Author Archives: Google AI Blog

RNN-Based Handwriting Recognition in Gboard

Posted by Sandro Feuz and Pedro Gonnet, Senior Software Engineers, Handwriting Team

In 2015 we launched Google Handwriting Input, which enabled users to handwrite text on their Android mobile device as an additional input method for any Android app. In our initial launch, we managed to support 82 languages from French to Gaelic, Chinese to Malayalam. In order to provide a more seamless user experience and remove the need for switching input methods, last year we added support for handwriting recognition in more than 100 languages to Gboard for Android, Google's keyboard for mobile devices.

Since then, progress in machine learning has enabled new model architectures and training methodologies, allowing us to revise our initial approach (which relied on hand-designed heuristics to cut the handwritten input into single characters) and instead build a single machine learning model that operates on the whole input and reduces error rates substantially compared to the old version. We launched those new models for all latin-script based languages in Gboard at the beginning of the year, and have published the paper "Fast Multi-language LSTM-based Online Handwriting Recognition" that explains in more detail the research behind this release. In this post, we give a high-level overview of that work.

Touch Points, Bézier Curves and Recurrent Neural Networks
The starting point for any online handwriting recognizer are the touch points. The drawn input is represented as a sequence of strokes and each of those strokes in turn is a sequence of points each with a timestamp attached. Since Gboard is used on a wide variety of devices and screen resolutions our first step is to normalize the touch-point coordinates. Then, in order to capture the shape of the data accurately, we convert the sequence of points into a sequence of cubic Bézier curves to use as inputs to a recurrent neural network (RNN) that is trained to accurately identify the character being written (more on that step below). While Bézier curves have a long tradition of use in handwriting recognition, using them as inputs is novel, and allows us to provide a consistent representation of the input across devices with different sampling rates and accuracies. This approach differs significantly from our previous models which used a so-called segment-and-decode approach, which involved creating several hypotheses of how to decompose the strokes into characters (segment) and then finding the most likely sequence of characters from this decomposition (decode).
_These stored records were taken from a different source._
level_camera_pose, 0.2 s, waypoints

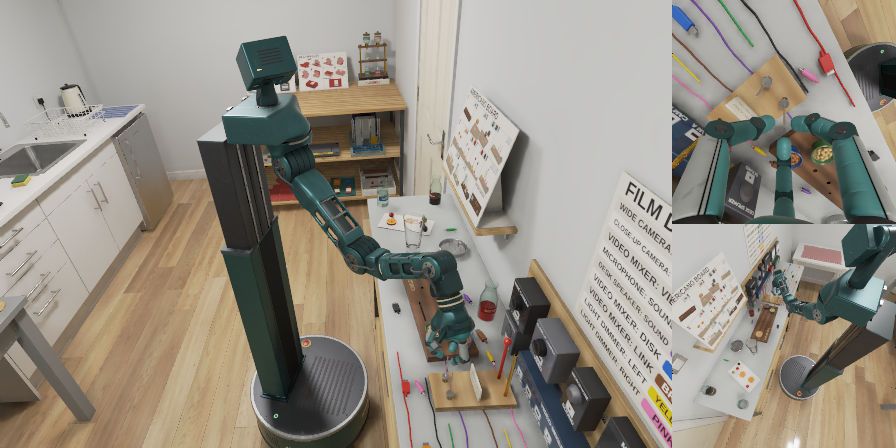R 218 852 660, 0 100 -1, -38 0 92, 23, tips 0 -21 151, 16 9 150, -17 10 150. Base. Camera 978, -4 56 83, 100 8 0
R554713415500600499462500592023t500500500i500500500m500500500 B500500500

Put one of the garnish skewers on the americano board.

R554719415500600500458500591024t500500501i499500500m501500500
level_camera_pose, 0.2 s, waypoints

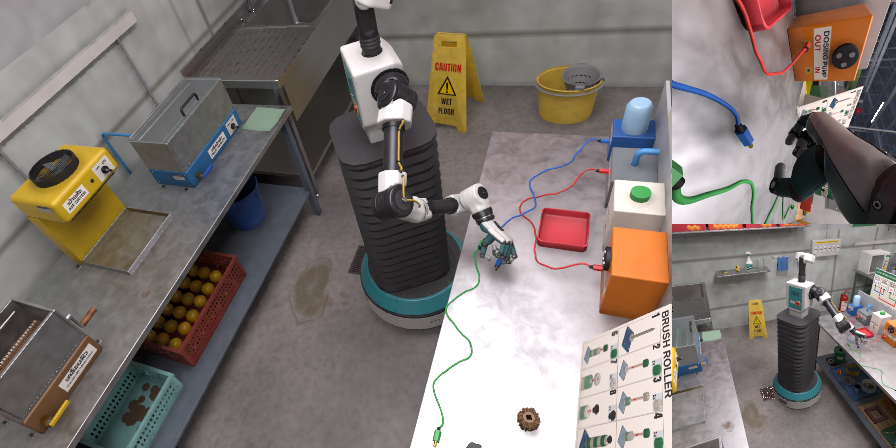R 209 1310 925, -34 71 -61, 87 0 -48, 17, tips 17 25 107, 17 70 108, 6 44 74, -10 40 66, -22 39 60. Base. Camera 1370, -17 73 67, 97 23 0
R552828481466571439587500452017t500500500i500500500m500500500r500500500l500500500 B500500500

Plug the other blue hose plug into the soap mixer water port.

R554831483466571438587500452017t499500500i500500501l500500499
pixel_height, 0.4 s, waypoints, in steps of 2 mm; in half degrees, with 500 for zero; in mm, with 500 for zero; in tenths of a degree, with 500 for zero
Another benefit of this method is that the sequence of Bézier curves is more compact than the underlying sequence of input points, which makes it easier for the model to pick up temporal dependencies along the input — Each curve is represented by a polynomial defined by start and end-points as well as two additional control points, determining the shape of the curve. We use an iterative procedure which minimizes the squared distances (in x, y and time) between the normalized input coordinates and the curve in order to find a sequence of cubic Bézier curves that represent the input accurately. The figure below shows an example of the curve fitting process. The handwritten user-input can be seen in black. It consists of 186 touch points and is clearly meant to be the word go. In yellow, blue, pink and green we see its representation through a sequence of four cubic Bézier curves for the letter g (with their two control points each), and correspondingly orange, turquoise and white represent the three curves interpolating the letter o.

Character Decoding
The sequence of curves represents the input, but we still need to translate the sequence of input curves to the actual written characters. For that we use a multi-layer RNN to process the sequence of curves and produce an output decoding matrix with a probability distribution over all possible letters for each input curve, denoting what letter is being written as part of that curve.

We experimented with multiple types of RNNs, and finally settled on using a bidirectional version of quasi-recurrent neural networks (QRNN). QRNNs alternate between convolutional and recurrent layers, giving it the theoretical potential for efficient parallelization, and provide a good predictive performance while keeping the number of weights comparably small. The number of weights is directly related to the size of the model that needs to be downloaded, so the smaller the better.

In order to "decode" the curves, the recurrent neural network produces a matrix, where each column corresponds to one input curve, and each row corresponds to a letter in the alphabet. The column for a specific curve can be seen as a probability distribution over all the letters of the alphabet. However, each letter can consist of multiple curves (the g and o above, for instance, consist of four and three curves, respectively). This mismatch between the length of the output sequence from the recurrent neural network (which always matches the number of bezier curves) and the actual number of characters the input is supposed to represent is addressed by adding a special blank symbol to indicate no output for a particular curve, as in the Connectionist Temporal Classification (CTC) algorithm. We use a Finite State Machine Decoder to combine the outputs of the Neural Network with a character-based language model encoded as a weighted finite-state acceptor. Character sequences that are common in a language (such as "sch" in German) receive bonuses and are more likely to be output, whereas uncommon sequences are penalized. The process is visualized below.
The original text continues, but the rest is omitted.